CUDA-LLM: LLMs Can Write Efficient CUDA Kernels
Wentao Chen, Jiace Zhu, Qi Fan, Yehan Ma, An Zou
TL;DR
The paper tackles the challenge of generating high-performance CUDA kernels with LLMs by introducing the Feature Search and Reinforcement (FSR) framework, which jointly optimizes functional correctness and runtime performance through a multi-prompt, reinforcement-driven loop. FSR uses three feature functions—Compilation Verifier, Function Validator, and Performance Profiler—to iteratively refine candidate kernels toward hardware-specific efficiency, validated on 20 CUDA kernels across edge and server GPUs. Empirical results show that CUDA-LLM with FSR achieves correctness on all tasks while delivering substantial speedups compared to directly generated kernels, with notable improvements up to 179x (and some cases >300x) and robust numerical accuracy. The work demonstrates a practical path to automated, architecture-aware GPU kernel generation, with potential to transform GPU programming tasks across diverse hardware platforms.
Abstract
Large Language Models (LLMs) have demonstrated strong capabilities in general-purpose code generation.

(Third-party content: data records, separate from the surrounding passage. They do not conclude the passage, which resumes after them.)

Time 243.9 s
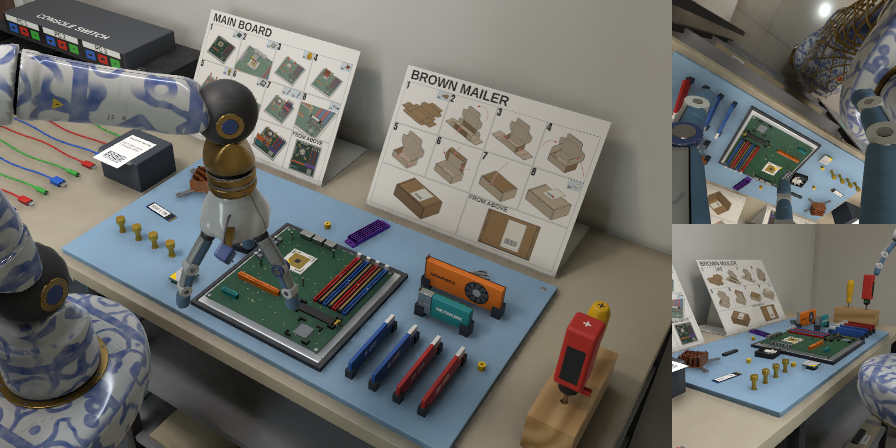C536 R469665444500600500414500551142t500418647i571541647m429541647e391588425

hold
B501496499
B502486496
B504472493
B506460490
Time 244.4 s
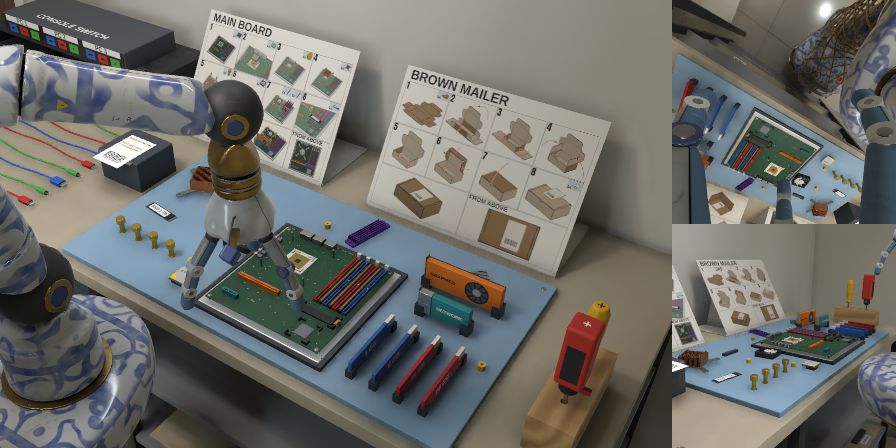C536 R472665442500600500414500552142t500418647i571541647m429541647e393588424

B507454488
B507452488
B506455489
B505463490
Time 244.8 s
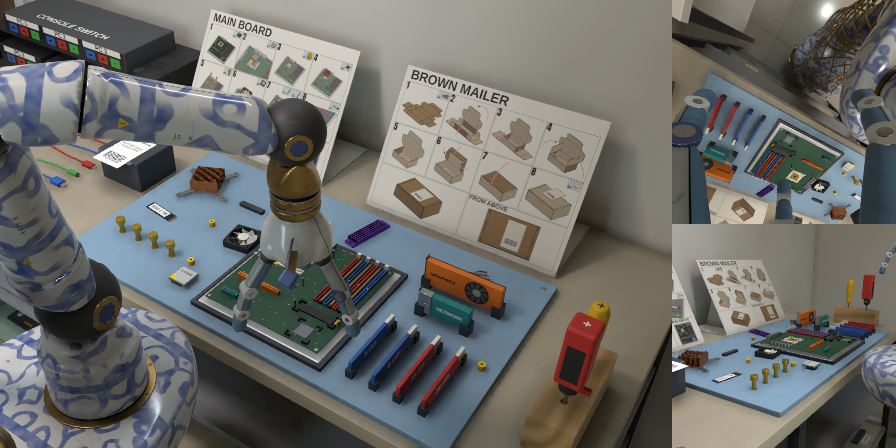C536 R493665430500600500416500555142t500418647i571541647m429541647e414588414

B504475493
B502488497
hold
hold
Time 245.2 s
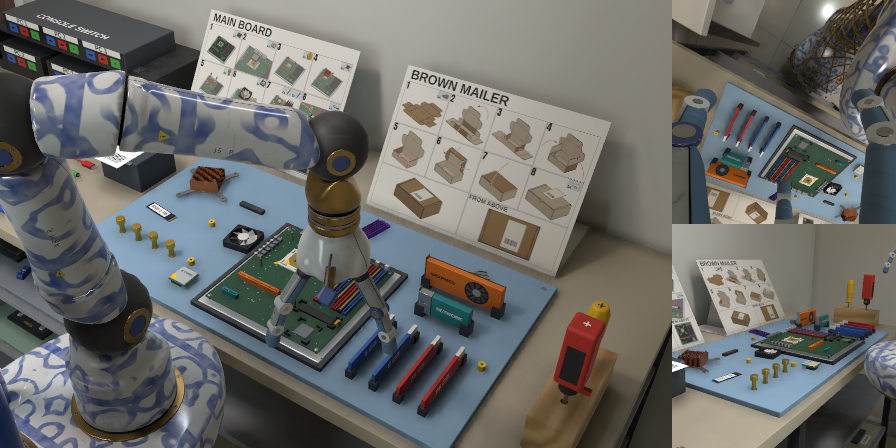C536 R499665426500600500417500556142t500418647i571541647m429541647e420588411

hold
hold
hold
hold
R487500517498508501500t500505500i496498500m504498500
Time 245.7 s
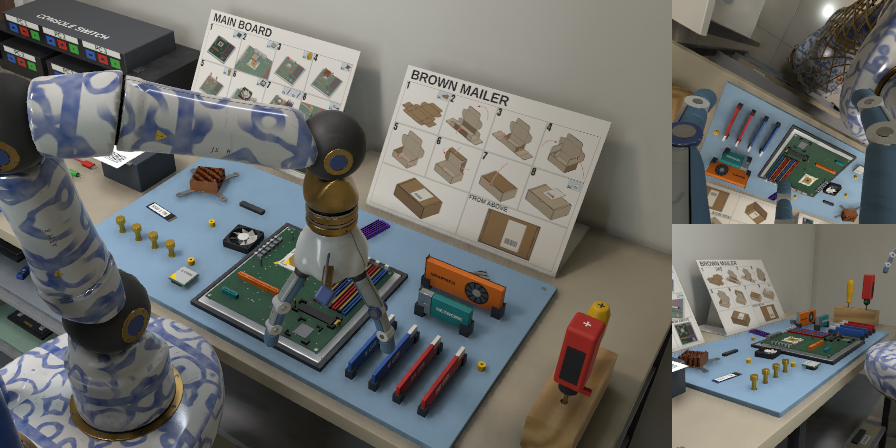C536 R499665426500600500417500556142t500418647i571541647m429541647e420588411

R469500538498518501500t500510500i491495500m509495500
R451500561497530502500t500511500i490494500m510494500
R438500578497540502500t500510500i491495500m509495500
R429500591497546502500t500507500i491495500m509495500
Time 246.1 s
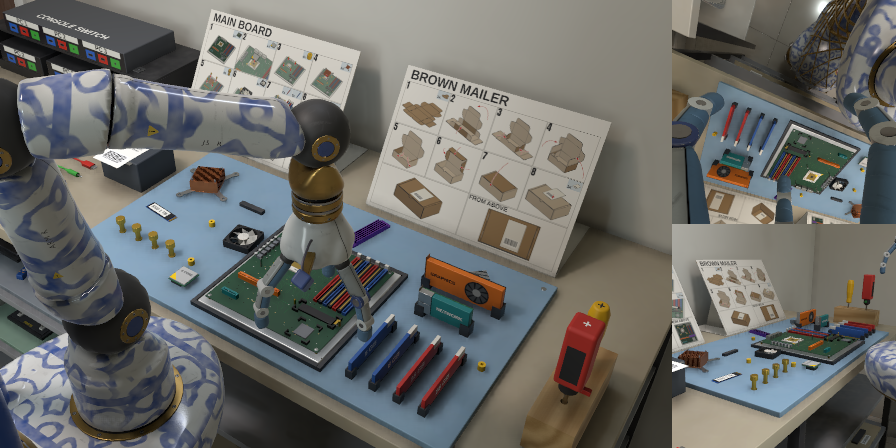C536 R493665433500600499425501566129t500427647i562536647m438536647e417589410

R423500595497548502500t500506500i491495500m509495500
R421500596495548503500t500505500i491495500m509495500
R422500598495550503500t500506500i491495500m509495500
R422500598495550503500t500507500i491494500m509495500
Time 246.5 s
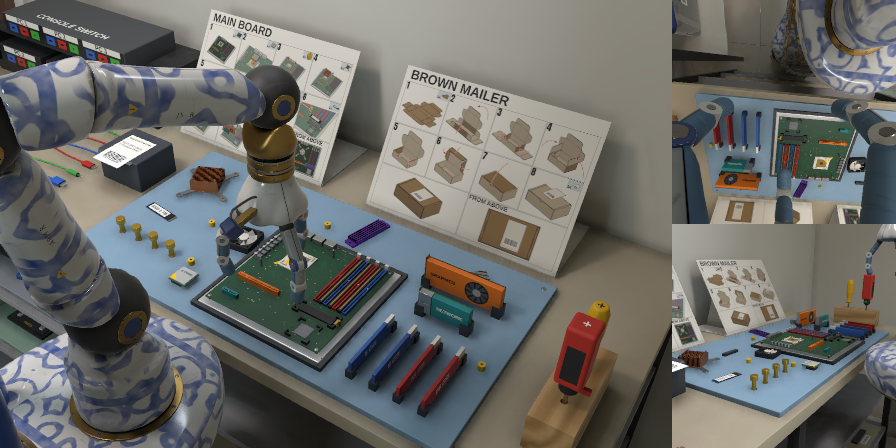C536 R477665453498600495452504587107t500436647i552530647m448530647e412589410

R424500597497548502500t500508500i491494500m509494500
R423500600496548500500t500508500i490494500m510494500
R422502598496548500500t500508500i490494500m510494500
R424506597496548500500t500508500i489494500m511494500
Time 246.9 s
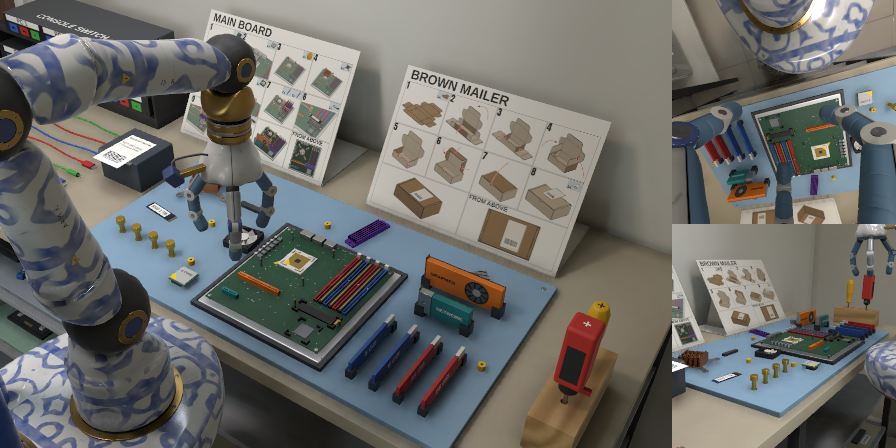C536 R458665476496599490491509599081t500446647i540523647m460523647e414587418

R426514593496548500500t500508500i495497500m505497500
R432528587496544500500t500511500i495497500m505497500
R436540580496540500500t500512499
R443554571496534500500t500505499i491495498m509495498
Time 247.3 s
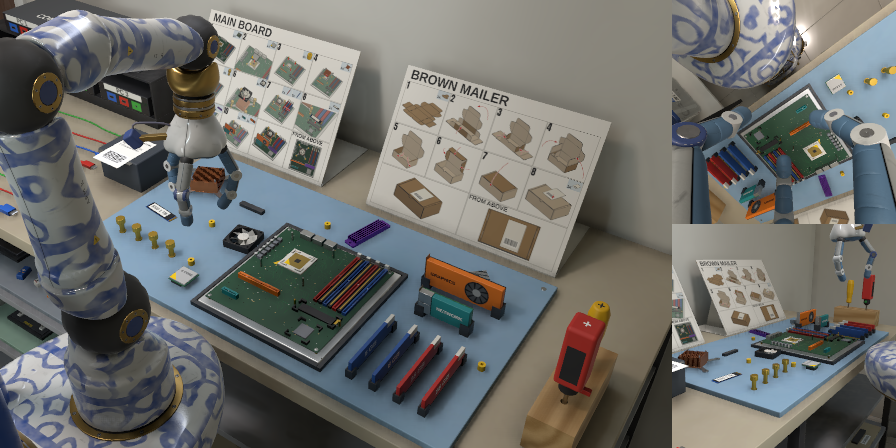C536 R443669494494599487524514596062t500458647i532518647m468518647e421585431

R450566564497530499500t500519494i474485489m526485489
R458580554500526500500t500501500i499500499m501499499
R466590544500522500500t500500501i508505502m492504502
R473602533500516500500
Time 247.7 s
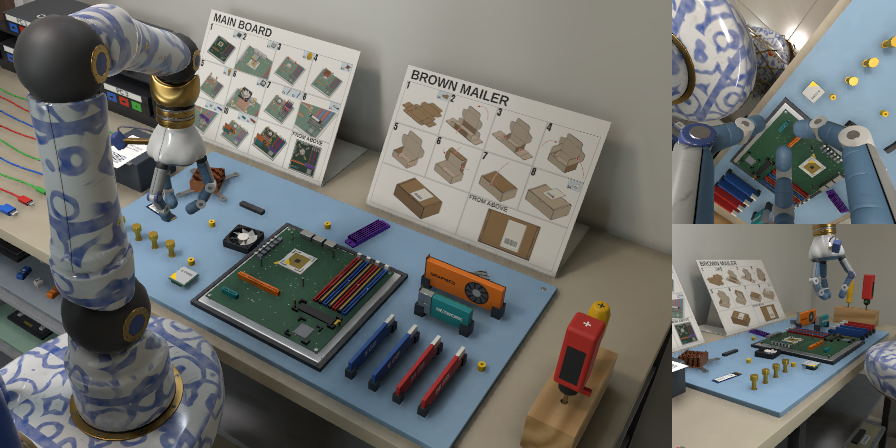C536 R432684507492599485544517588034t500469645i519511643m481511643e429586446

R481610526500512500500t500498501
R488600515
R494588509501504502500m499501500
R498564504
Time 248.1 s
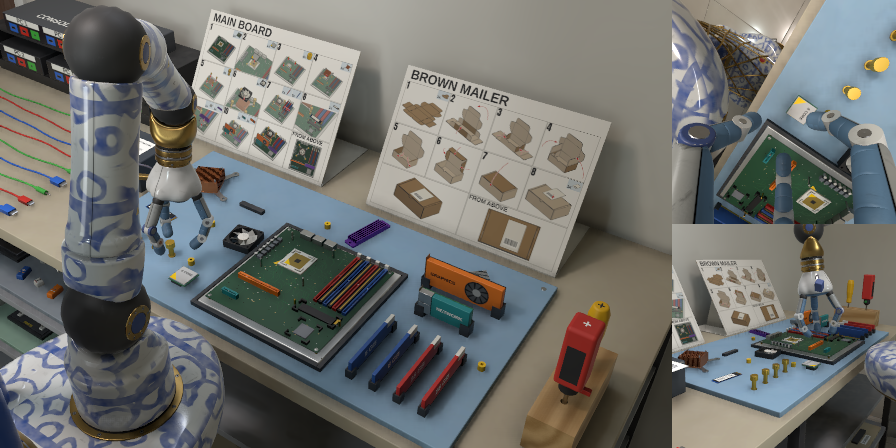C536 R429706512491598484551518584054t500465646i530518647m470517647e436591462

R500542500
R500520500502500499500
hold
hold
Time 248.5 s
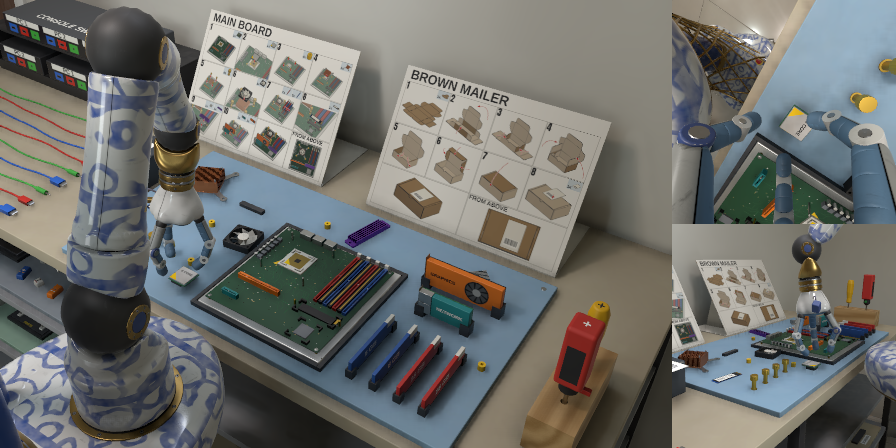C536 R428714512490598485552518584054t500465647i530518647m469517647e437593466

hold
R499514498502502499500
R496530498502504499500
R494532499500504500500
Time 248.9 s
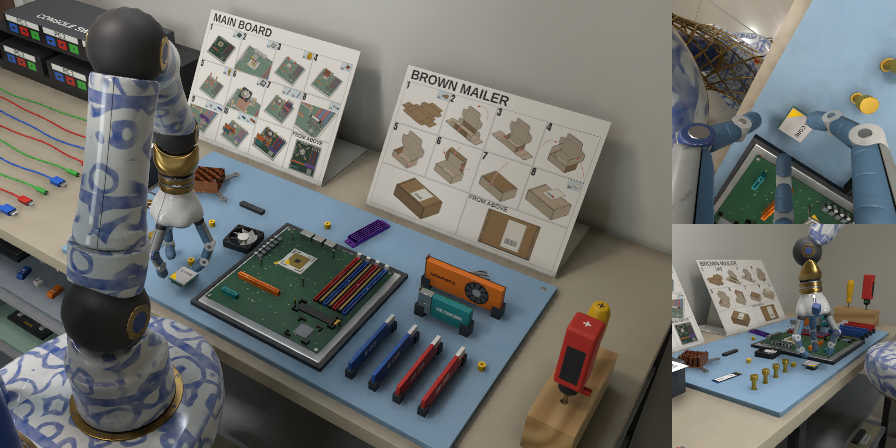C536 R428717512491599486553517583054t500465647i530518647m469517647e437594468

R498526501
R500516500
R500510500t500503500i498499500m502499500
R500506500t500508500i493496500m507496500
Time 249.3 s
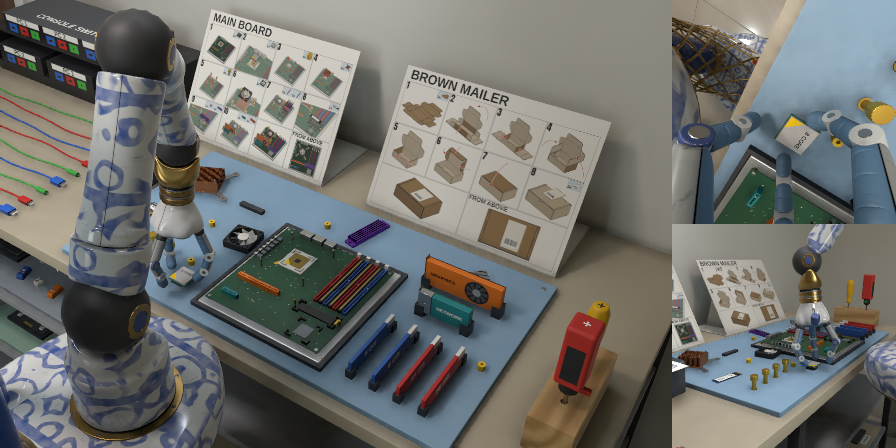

However, generating the code which is deeply hardware-specific, architecture-aware, and performance-critical, especially for massively parallel GPUs, remains a complex challenge. In this work, we explore the use of LLMs for the automated generation and optimization of CUDA programs, with the goal of producing high-performance GPU kernels that fully exploit the underlying hardware. To address this challenge, we propose a novel framework called \textbf{Feature Search and Reinforcement (FSR)}. FSR jointly optimizes compilation and functional correctness, as well as the runtime performance, which are validated through extensive and diverse test cases, and measured by actual kernel execution latency on the target GPU, respectively. This approach enables LLMs not only to generate syntactically and semantically correct CUDA code but also to iteratively refine it for efficiency, tailored to the characteristics of the GPU architecture. We evaluate FSR on representative CUDA kernels, covering AI workloads and computational intensive algorithms. Our results show that LLMs augmented with FSR consistently guarantee correctness rates. Meanwhile, the automatically generated kernels can outperform general human-written code by a factor of up to 179$\times$ in execution speeds. These findings highlight the potential of combining LLMs with performance reinforcement to automate GPU programming for hardware-specific, architecture-sensitive, and performance-critical applications.